By late afternoon, the group of onlookers had thinned and rescuers had taken a new tack.

"Right now, we think the person is about 4 meters (13 feet) deep. We've gone 2 meters (6.5 feet) in and there's a piece of concrete that's blocking us," said an official from the Ministry of Public Security's Fire Battalion told reporters.
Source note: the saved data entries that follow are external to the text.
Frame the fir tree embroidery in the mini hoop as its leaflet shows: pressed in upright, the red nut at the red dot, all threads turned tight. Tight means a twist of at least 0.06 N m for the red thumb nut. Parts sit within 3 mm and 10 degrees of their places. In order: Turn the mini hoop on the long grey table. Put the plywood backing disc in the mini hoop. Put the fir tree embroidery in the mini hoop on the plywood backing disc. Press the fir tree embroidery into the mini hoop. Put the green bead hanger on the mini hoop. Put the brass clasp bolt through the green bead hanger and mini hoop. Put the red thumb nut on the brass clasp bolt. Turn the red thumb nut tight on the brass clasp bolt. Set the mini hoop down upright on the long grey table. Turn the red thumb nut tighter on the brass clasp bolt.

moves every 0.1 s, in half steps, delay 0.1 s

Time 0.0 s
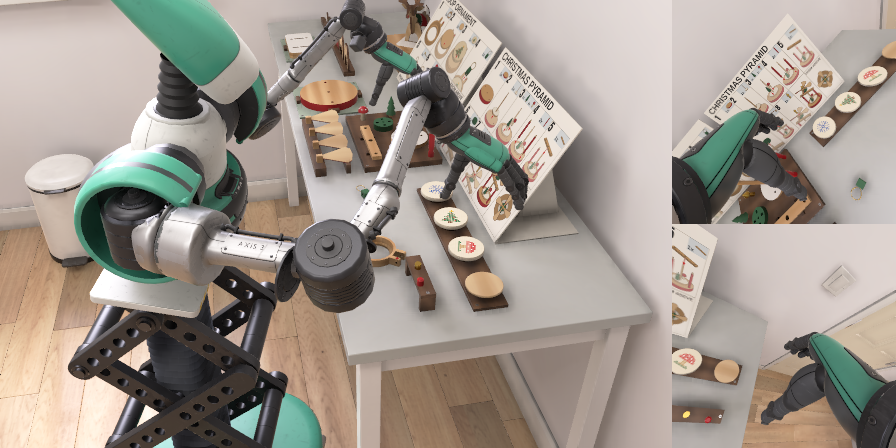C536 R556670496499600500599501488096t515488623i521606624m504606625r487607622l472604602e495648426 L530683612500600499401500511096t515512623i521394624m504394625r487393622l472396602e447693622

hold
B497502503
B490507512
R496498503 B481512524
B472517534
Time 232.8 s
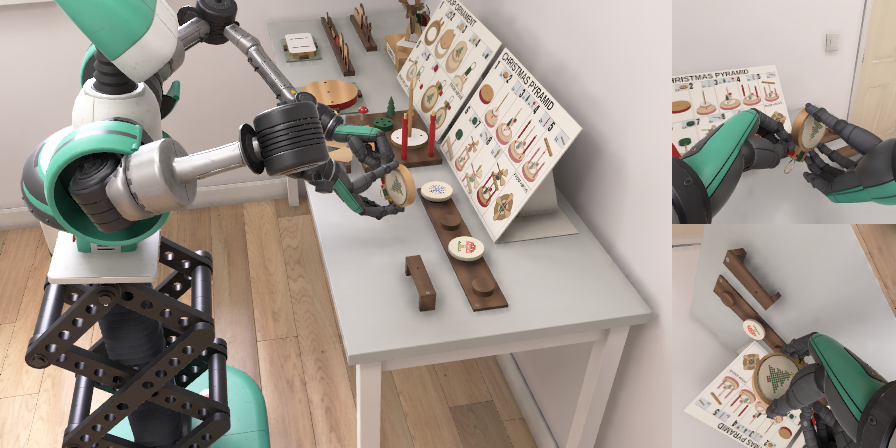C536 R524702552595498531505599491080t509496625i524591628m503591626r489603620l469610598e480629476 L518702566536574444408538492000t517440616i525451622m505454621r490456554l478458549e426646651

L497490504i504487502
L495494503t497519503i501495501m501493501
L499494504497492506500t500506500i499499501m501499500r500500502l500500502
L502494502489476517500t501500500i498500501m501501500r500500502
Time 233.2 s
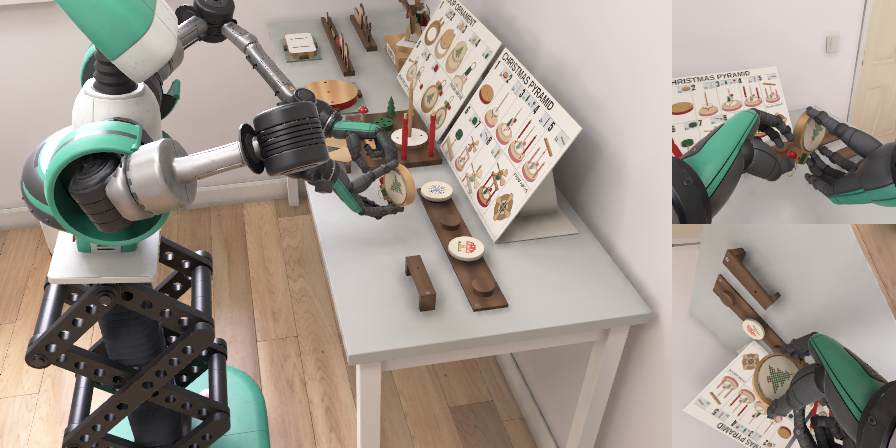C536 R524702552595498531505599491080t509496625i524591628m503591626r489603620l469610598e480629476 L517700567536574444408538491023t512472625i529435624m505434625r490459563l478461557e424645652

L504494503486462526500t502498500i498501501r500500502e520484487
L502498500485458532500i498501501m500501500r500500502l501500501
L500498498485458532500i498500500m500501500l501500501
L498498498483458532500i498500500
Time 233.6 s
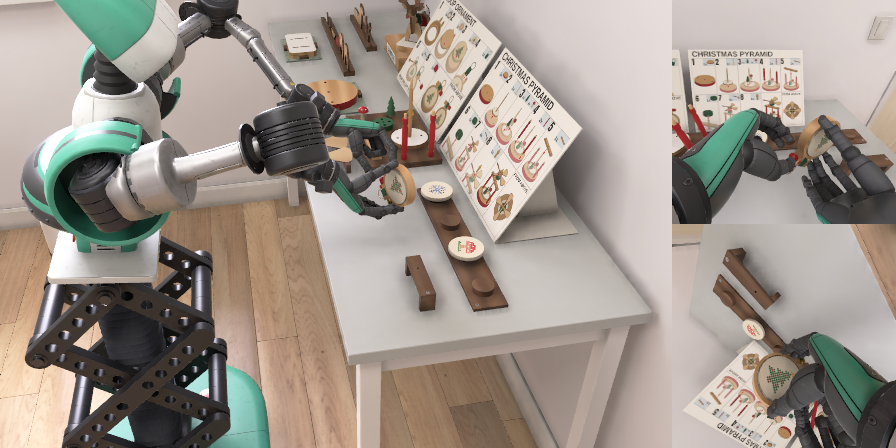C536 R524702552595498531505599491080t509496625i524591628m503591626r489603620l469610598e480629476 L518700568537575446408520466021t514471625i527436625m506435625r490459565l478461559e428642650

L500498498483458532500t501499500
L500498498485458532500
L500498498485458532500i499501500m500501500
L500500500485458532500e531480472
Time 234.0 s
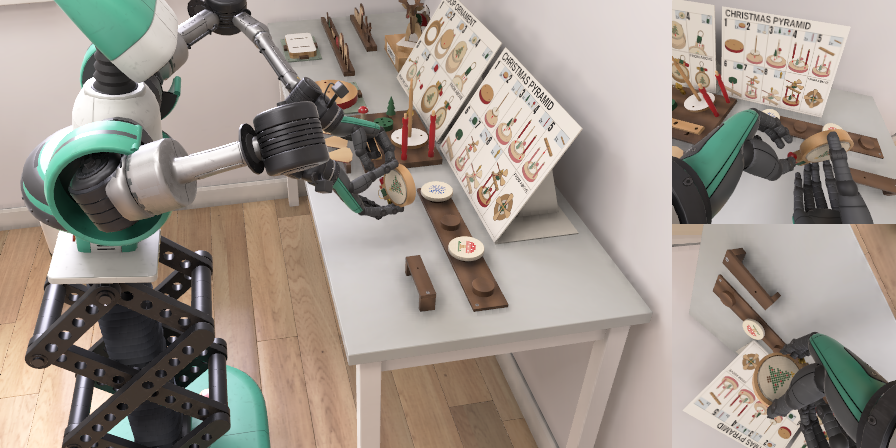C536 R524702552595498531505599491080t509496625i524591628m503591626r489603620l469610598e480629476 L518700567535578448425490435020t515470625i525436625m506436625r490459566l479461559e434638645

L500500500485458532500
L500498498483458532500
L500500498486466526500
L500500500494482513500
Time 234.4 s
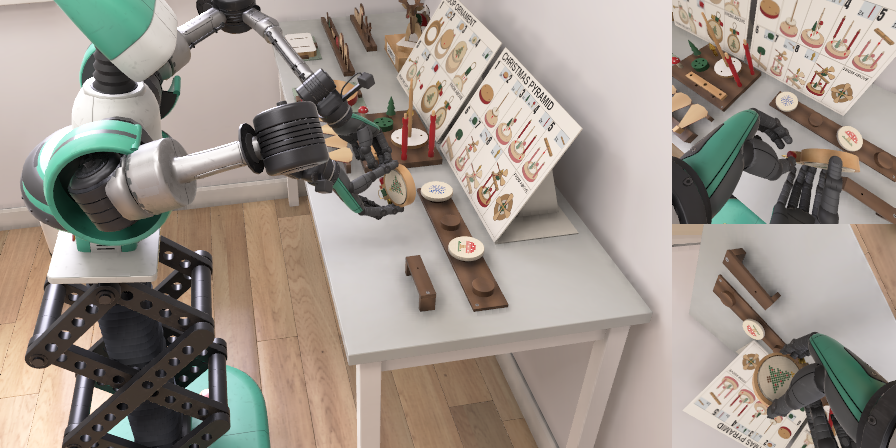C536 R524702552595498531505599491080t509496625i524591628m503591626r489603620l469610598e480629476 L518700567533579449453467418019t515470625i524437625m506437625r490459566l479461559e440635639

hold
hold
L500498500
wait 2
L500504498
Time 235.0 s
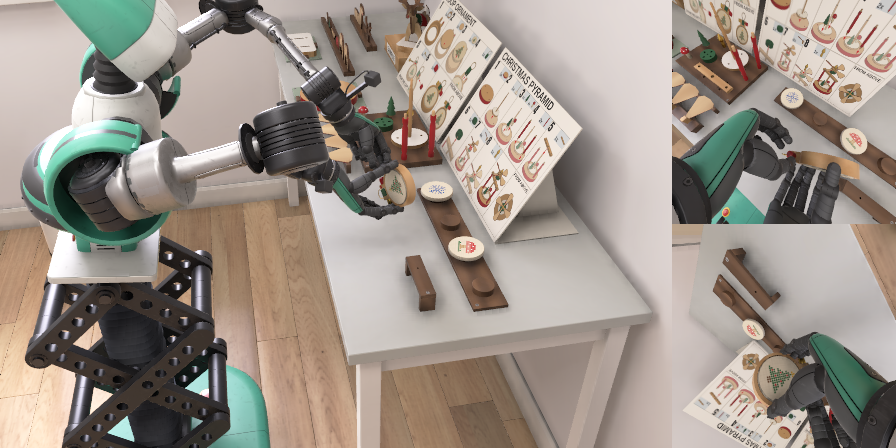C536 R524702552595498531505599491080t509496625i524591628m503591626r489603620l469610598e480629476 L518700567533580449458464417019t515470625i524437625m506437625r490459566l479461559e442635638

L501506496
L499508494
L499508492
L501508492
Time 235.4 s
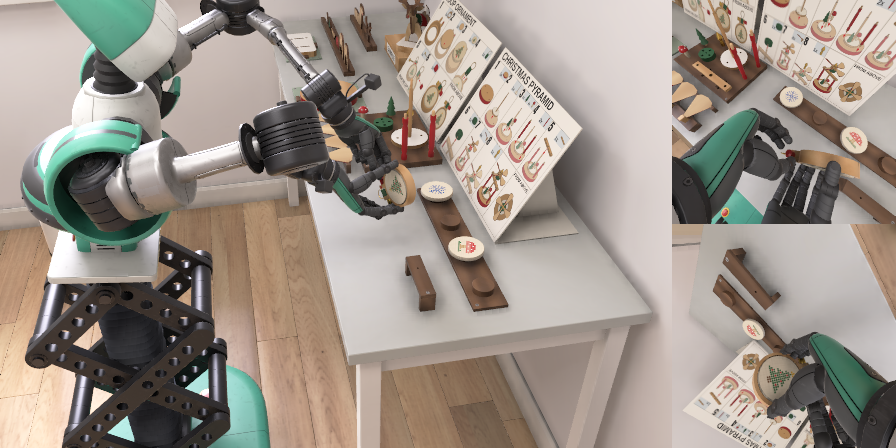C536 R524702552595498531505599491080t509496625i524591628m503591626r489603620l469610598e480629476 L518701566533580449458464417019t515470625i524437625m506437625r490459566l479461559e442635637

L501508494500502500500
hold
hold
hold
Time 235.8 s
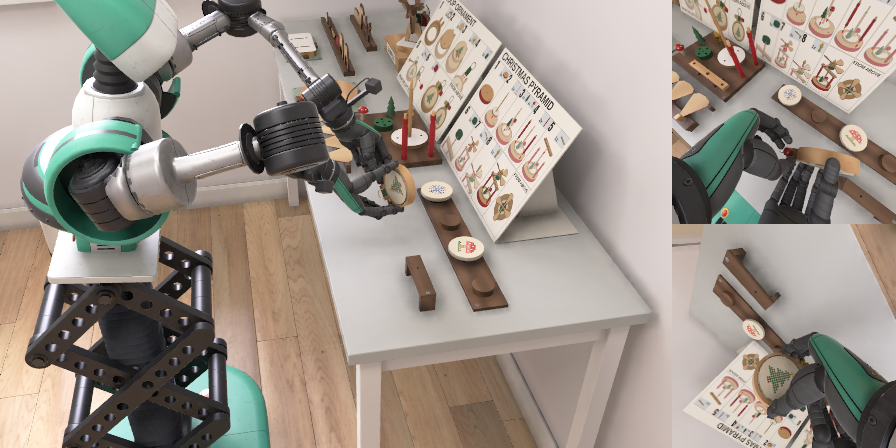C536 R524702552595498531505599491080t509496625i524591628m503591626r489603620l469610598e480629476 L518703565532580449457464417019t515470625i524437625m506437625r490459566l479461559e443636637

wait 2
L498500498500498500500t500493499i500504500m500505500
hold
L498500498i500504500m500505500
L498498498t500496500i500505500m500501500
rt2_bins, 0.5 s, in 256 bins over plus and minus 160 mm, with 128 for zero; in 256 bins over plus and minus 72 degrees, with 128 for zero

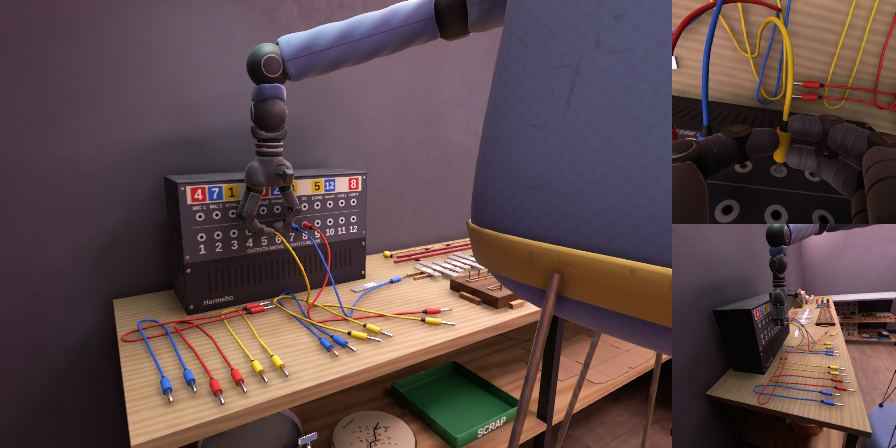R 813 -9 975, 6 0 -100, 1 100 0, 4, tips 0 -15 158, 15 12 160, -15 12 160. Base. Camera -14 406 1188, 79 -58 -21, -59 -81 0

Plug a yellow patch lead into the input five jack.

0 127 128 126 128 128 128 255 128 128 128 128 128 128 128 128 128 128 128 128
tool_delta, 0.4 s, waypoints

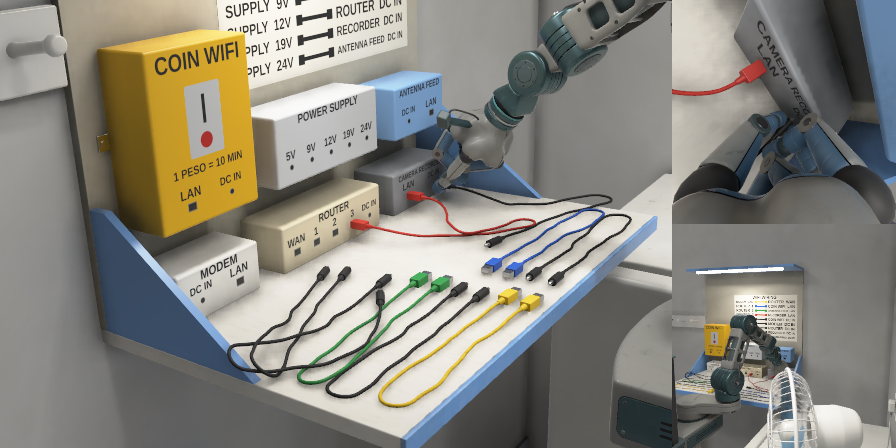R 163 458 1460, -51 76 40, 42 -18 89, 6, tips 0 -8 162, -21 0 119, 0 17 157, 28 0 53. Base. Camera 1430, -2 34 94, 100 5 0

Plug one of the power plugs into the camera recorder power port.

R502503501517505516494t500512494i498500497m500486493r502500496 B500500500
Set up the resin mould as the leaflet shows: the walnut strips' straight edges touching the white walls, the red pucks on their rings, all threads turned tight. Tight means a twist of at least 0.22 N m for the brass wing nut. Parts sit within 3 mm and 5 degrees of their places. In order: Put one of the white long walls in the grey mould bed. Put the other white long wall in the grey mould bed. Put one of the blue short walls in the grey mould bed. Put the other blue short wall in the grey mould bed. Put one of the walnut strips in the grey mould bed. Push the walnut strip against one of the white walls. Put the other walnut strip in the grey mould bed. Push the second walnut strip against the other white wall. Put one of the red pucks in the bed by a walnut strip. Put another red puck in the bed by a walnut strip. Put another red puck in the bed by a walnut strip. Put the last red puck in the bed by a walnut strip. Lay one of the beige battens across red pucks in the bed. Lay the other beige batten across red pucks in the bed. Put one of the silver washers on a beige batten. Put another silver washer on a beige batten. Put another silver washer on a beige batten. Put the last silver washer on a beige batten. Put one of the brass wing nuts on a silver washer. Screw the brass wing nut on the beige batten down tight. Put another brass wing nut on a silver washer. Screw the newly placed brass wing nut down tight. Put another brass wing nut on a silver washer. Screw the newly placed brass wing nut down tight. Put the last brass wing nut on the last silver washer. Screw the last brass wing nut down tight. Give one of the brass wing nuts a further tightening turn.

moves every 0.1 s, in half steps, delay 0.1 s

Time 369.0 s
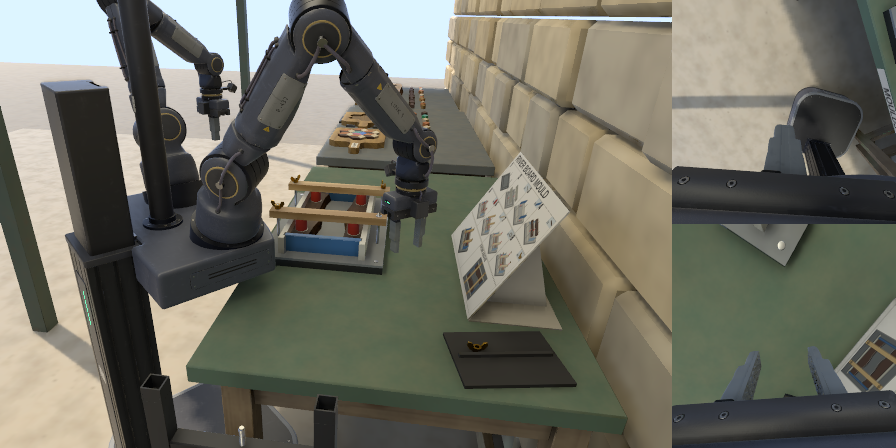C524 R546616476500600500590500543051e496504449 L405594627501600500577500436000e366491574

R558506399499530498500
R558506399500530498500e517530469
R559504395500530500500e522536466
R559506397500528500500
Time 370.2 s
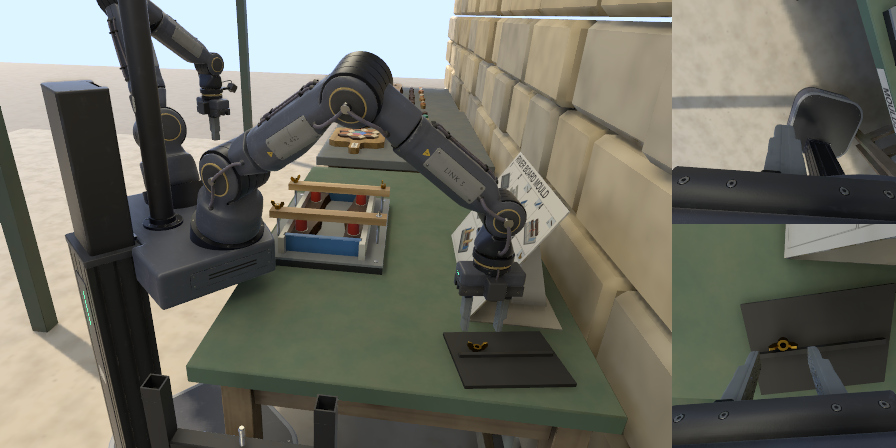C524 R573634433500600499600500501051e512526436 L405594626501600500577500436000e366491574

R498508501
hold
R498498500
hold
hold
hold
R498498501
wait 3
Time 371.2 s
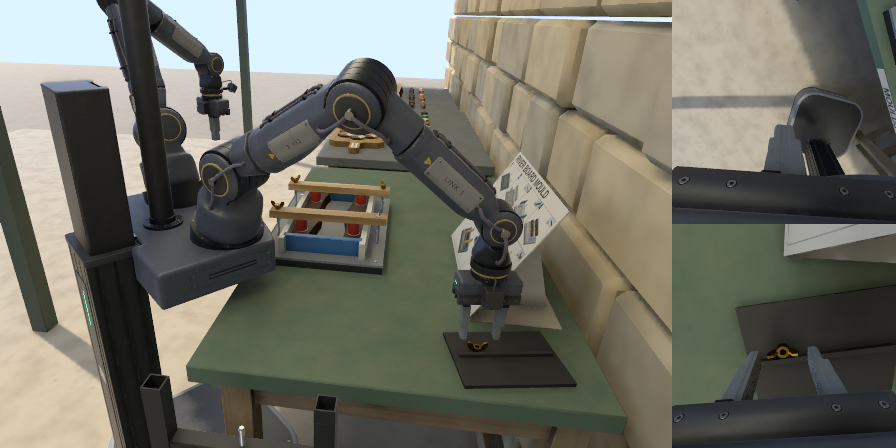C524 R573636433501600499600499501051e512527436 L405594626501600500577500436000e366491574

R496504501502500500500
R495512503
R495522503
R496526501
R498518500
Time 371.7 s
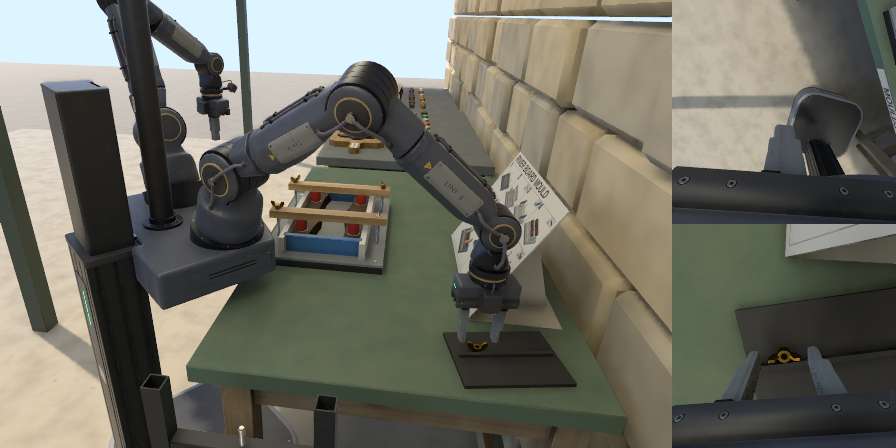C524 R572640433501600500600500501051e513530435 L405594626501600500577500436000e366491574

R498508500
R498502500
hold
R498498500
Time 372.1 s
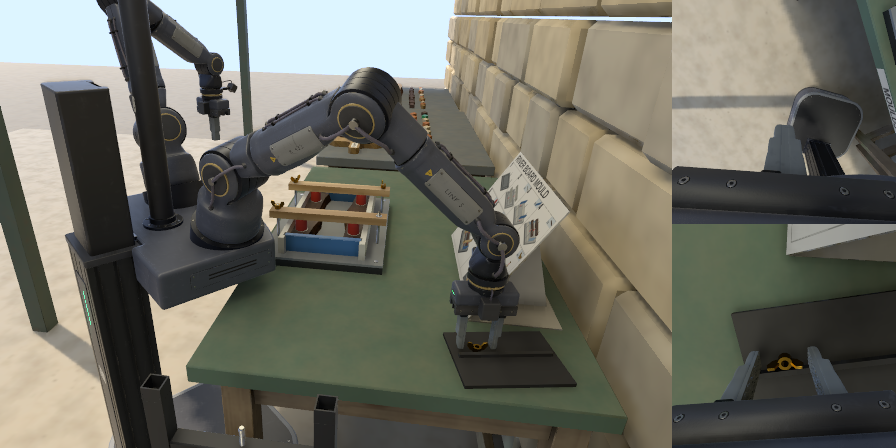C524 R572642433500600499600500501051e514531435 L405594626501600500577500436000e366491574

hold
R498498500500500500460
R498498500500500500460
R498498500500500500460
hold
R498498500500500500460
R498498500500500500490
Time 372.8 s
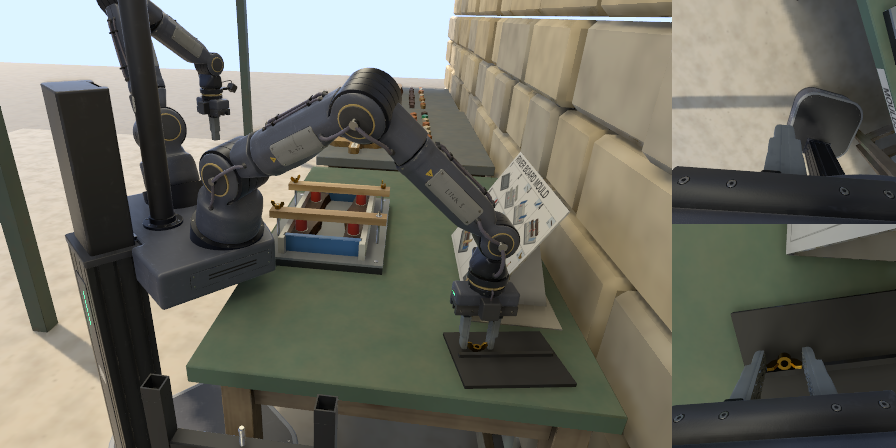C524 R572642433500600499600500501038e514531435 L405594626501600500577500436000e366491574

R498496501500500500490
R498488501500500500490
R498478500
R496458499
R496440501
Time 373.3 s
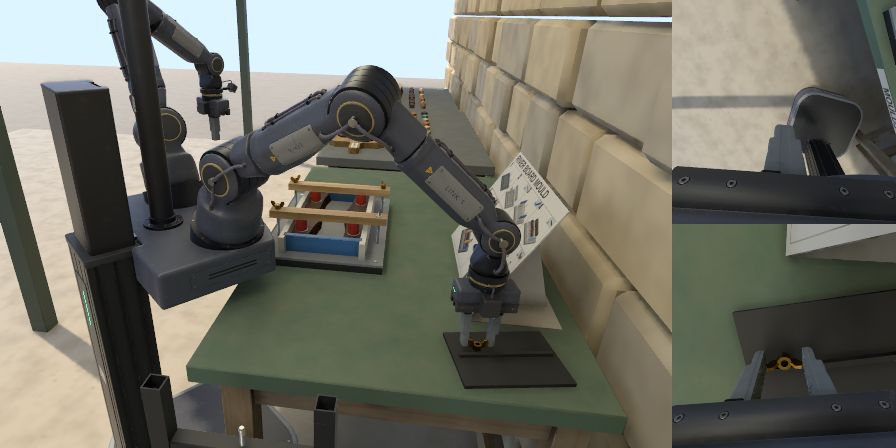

"The space can fit only 1.5 people but we have two people squeezed in there, chipping away at the concrete. We do not dare use anything bigger," said the official, who refused to give his name but said he spoke on behalf of the agency.

It was much the same for the trapped woman with the electronic game. Once detected, rescuers surveyed the site. An argument over how to proceed ensued: should they tear through the ground-level rubble or drill from above?

Eventually, they drilled in from the floor above -- and found no one. The mood deflated and the rescue experts dwindled away,

"Sometimes people use their last ounce of strength to call out to us and when they hear that we are coming to save them. They are so emotional, they die," said Wang Jianwei, a member of Zhang's National Rescue Team and who found the 61-year-old woman earlier in the day.

Only a handful of soldiers and two volunteers remained at the site, unconvinced that the space was empty. They resumed calling out to the woman and banging on metal.

"All of us heard the music and some of us heard her voice. There's definitely someone in there," said Meng Ye, a 40-year-old volunteer from the central city of Xi'an. "That sound will haunt me all night."

The men worked after the sun set, using only a small flashlight to keep the darkness away.